Miller and Lucic discussed changes to the management of United Media (owned by United Group) and promises they said were made to Serbian President Aleksandar Vucic in that regard.
“It seems that conversation actually revealed the true intentions behind what is happening within United Group, and that they are not abandoning the plan. Terms like faster bank operations and similar were mentioned, which suggest that there is indeed some kind of plan. The cause for concern is that none of us were informed — we simply noticed an entry in the registry in Luxembourg,” Bozic told Danas daily, adding that the true intentions behind the move remain unknown.
“We know they have been appointed as A-class managers, and our previous directors have been shifted to B-class managers. We still don’t have any explanation as to what that actually means. We assume they can now launch a reorganization of N1 without our knowledge. We’ve sent them a letter — primarily to the majority owner — in asking for clarification and what this will mean for our day-to-day operations,” he said. According to him, there is cause for concern that the decision could hamper or jeopardize N1’s independent editorial policy.

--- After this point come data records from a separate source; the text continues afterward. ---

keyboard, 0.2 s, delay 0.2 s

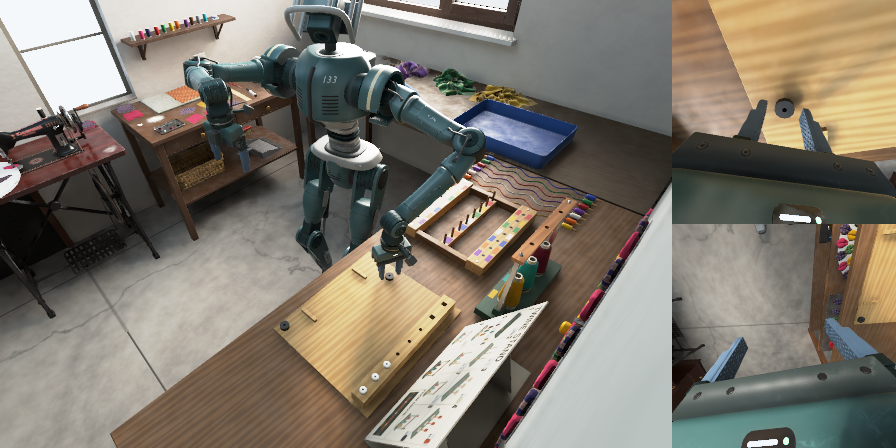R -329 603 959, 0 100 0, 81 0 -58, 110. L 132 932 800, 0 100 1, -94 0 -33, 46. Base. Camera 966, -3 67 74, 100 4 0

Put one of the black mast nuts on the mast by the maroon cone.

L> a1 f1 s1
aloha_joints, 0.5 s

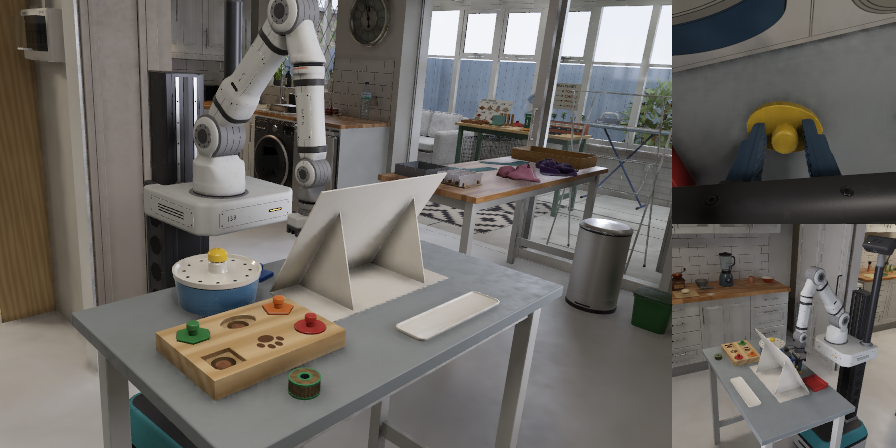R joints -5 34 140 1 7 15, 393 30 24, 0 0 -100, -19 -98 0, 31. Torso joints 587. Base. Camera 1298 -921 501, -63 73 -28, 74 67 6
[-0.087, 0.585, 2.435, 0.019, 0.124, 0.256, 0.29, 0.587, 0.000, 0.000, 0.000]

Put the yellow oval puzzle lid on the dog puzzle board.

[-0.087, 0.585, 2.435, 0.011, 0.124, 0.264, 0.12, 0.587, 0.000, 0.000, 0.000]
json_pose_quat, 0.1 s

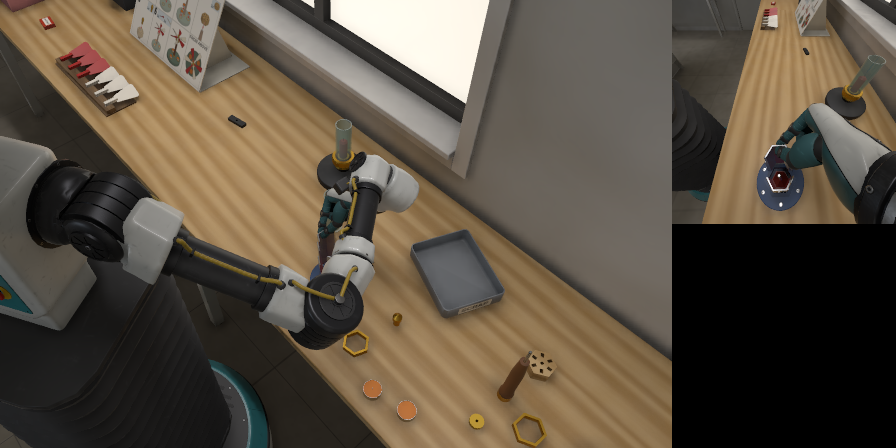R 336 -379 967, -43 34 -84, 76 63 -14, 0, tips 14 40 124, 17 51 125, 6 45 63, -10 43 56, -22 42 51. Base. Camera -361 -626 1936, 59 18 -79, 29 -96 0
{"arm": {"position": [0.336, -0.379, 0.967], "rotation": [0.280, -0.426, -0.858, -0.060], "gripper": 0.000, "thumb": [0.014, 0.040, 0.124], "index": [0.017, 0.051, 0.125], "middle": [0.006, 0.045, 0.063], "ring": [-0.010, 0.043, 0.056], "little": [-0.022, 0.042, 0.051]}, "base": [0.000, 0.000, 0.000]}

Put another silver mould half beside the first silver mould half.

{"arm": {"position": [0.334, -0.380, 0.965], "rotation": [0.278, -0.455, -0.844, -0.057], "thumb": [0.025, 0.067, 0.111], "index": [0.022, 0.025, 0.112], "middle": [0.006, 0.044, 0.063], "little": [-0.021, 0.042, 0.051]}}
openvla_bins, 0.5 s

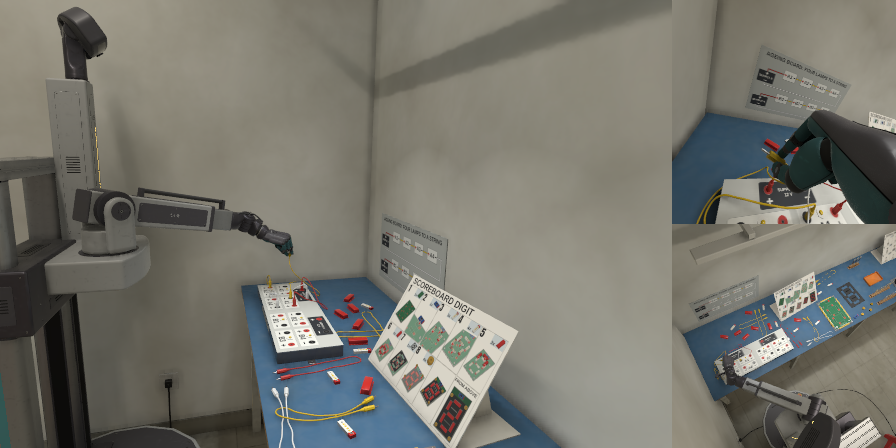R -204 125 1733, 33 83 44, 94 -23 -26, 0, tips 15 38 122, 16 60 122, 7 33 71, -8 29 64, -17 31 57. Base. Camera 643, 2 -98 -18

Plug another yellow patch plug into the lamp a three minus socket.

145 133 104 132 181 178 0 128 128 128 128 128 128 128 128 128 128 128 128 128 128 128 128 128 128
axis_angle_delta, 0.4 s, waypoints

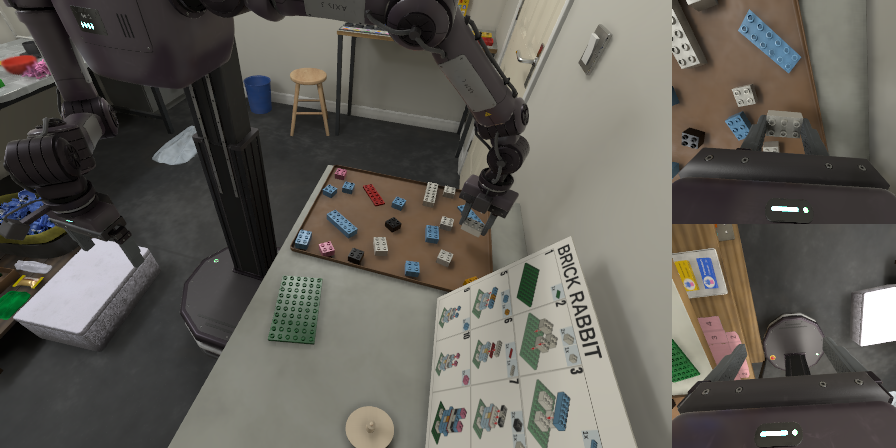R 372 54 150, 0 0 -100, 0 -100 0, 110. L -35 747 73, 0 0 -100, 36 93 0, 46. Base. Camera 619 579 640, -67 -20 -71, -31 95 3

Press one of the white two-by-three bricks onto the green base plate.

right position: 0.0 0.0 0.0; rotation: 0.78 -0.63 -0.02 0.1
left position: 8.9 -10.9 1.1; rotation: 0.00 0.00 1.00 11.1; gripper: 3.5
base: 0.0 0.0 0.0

“We have our Editorial Guidelines, which were drafted by Editorial Board member Peter Horrocks, a longtime BBC journalist, where editorial policy is clearly separated from management,” Bozic said.
Danas recalled that Vucic said in February that some United Media journalists would lose their jobs and that he personally would give some of them jobs. Bozic said that he doesn’t know if the goal is simply to shut N1 down or even if that was Vucic’s idea when making deals.
“I don’t know exactly what it’s about, but it’s evident that the timing aligns with what he said back in February. He said then: ‘I’ll ask them in November — some will be fired, and I will give some of them jobs.’ It looks like the plan he made back then is now being carried out. We’re approaching November, and there culd be a link to his statement. We are not getting firm guarantees from our majority owners that this is not the case. Aside from declarative support for free and independent journalism, we haven’t received any concrete guarantees or explanations about what’s going on inside the company,” he said.
The changes on the United Group board come just a month after the OCCRP investigative network published a recording of the conversation between Miller and Lucic, in which the UG CEO spoke about reducing United Group’s operations in Serbia. According to the recording, the decision was made after a deal between Vucic and Nikos Stathopoulos, an senior manager at the BC Partners investment fund which has a majority stake in United Group.